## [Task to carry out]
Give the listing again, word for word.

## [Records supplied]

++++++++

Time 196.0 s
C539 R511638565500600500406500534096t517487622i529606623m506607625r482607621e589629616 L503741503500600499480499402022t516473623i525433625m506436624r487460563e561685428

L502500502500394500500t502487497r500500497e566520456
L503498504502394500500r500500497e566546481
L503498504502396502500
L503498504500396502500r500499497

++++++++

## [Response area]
Time 196.0 s
C539 R511638565500600500406500534096t517487622i529606623m506607625r482607621e589629616 L503741503500600499480499402022t516473623i525433625m506436624r487460563e561685428

L502500502500394500500t502487497r500500497e566520456
L503498504502394500500r500500497e566546481
L503498504502396502500
L503498504500396502500r500499497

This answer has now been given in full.